他咬紧牙齿,眼见蹄声渐远,人马的背影在黄尘中隐没,这才闪身而出,远远跟随。
这一路上怅怅惘惘,块垒盈胸,不知不觉中已进入临漳县境内。临漳古时称邺,三国两晋南北朝时,邺城曾作为曹魏、后赵、冉魏、前燕、东魏、北齐六朝的都城,周边皆是古迹名胜,但张无忌于古代史事所知不祥,兼之有事萦怀,却是无心游玩。

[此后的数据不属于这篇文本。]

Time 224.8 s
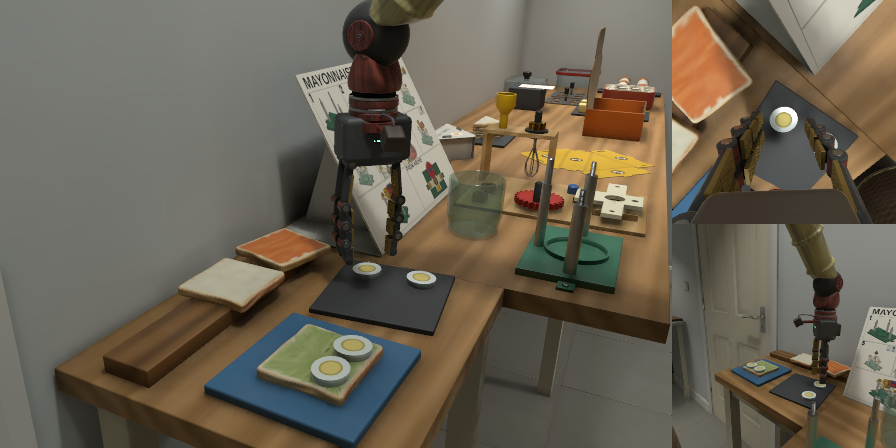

郡主驾临,何等声势,张无忌没花多少功夫便打探到赵敏暂住在当地首富柳家的宅第。他脚步迅捷,依着路人的指点,不消半个时辰便寻到了柳家。眼见一座庄园依山而建,房舍高大气派,院内树木高出墙头,朱红色的大门,门上两个擦得锃亮的大铜环,门梁上头悬着一块黑漆大匾,写着“柳庄”两个大字。匾下四名元兵手持腰刀,守在门口。想到赵敏就在眼前这座宅第之中,张无忌不由得精神一振。
白日青天里不便潜入庄里寻人,张无忌远远的绕着大宅走了两圈,察看周遭情形。这时已是天将入黑的时分了,柳宅大门紧闭,周边静悄悄地没半点声息。他藏身一株大树后,只待天黑后入庄。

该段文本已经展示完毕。